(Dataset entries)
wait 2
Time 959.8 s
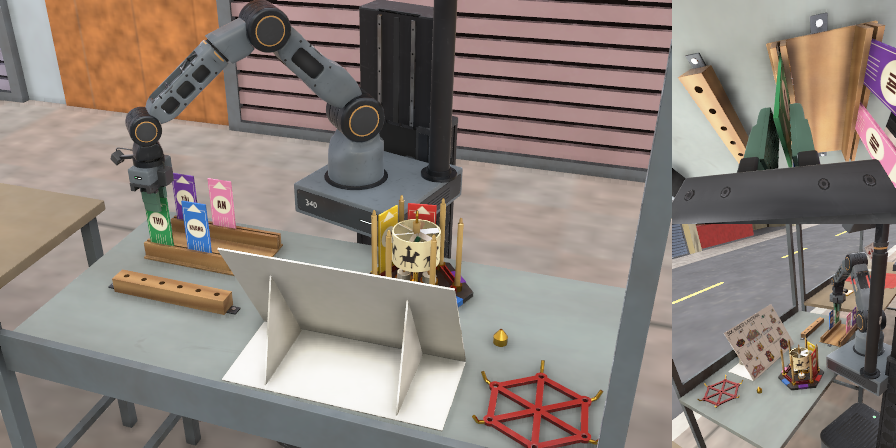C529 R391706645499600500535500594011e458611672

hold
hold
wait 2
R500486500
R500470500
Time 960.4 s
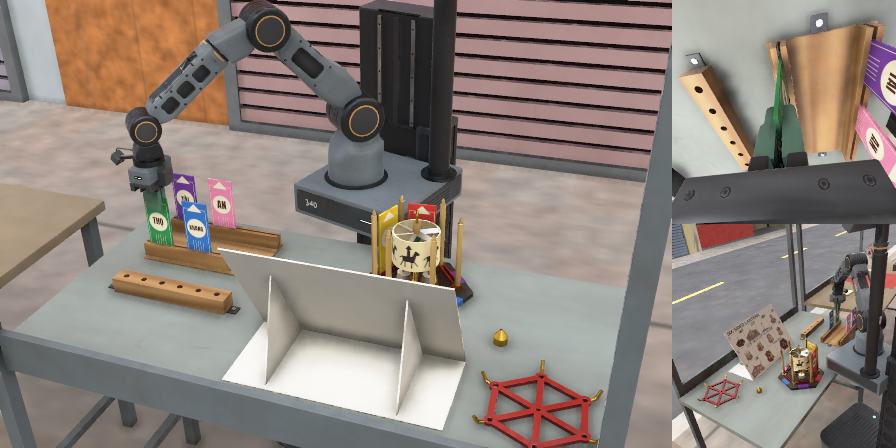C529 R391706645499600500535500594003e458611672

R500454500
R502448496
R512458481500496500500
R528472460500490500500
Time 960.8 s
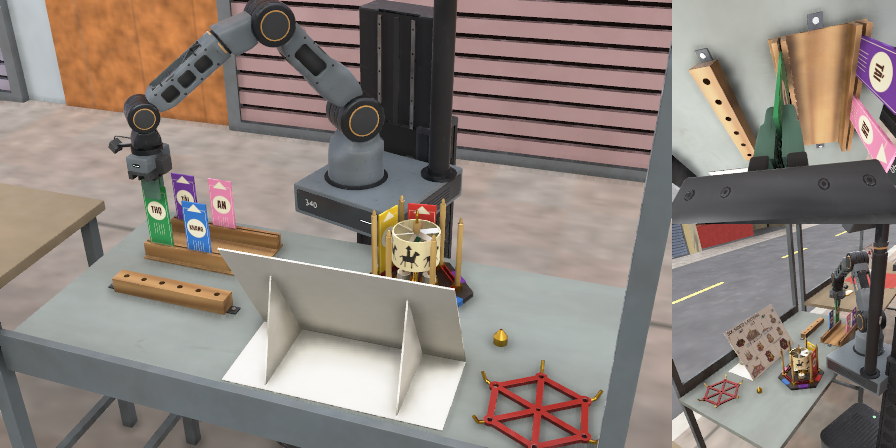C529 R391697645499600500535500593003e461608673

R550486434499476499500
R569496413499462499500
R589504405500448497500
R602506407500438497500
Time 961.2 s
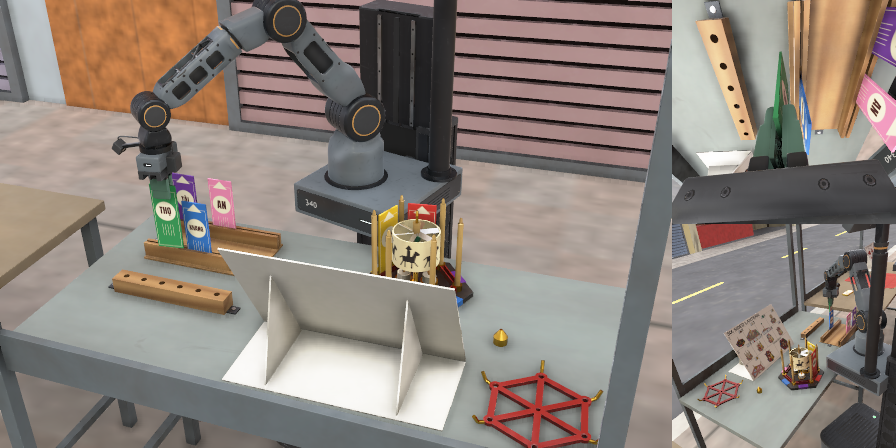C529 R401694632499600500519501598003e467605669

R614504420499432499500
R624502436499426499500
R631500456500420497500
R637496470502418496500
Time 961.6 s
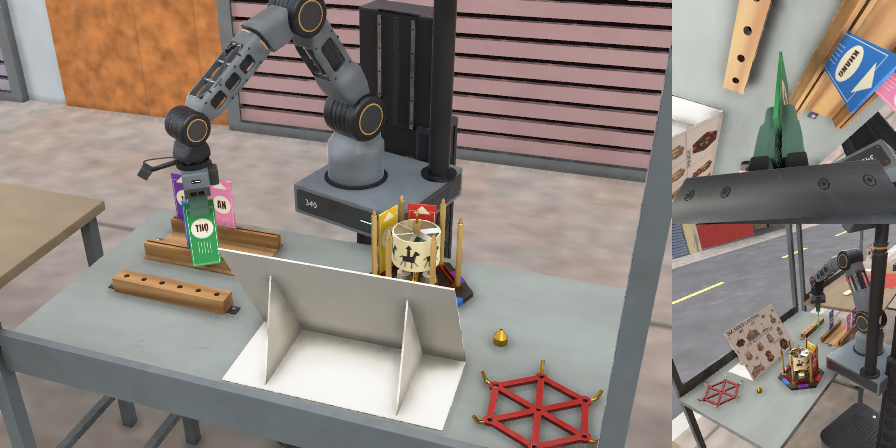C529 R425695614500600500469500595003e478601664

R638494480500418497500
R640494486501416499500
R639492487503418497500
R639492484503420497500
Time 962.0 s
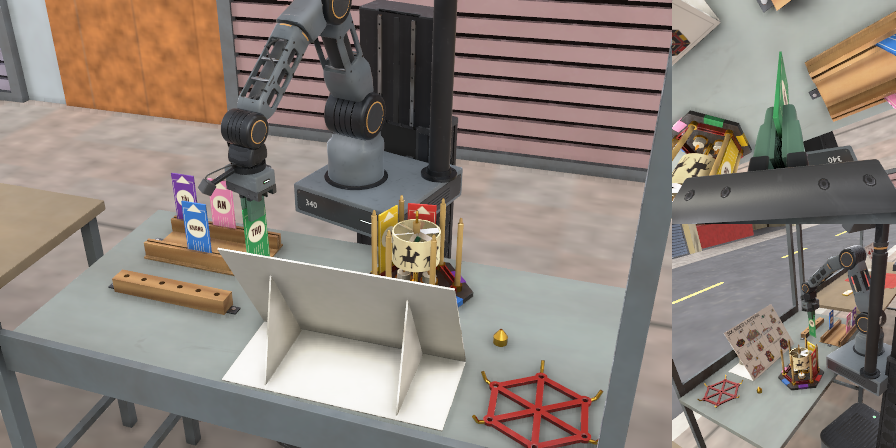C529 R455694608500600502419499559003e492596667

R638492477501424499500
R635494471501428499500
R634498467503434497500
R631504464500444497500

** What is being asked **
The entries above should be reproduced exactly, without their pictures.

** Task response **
wait 2
Time 959.8 s
C529 R391706645499600500535500594011e458611672

hold
hold
wait 2
R500486500
R500470500
Time 960.4 s
C529 R391706645499600500535500594003e458611672

R500454500
R502448496
R512458481500496500500
R528472460500490500500
Time 960.8 s
C529 R391697645499600500535500593003e461608673

R550486434499476499500
R569496413499462499500
R589504405500448497500
R602506407500438497500
Time 961.2 s
C529 R401694632499600500519501598003e467605669

R614504420499432499500
R624502436499426499500
R631500456500420497500
R637496470502418496500
Time 961.6 s
C529 R425695614500600500469500595003e478601664

R638494480500418497500
R640494486501416499500
R639492487503418497500
R639492484503420497500
Time 962.0 s
C529 R455694608500600502419499559003e492596667

R638492477501424499500
R635494471501428499500
R634498467503434497500
R631504464500444497500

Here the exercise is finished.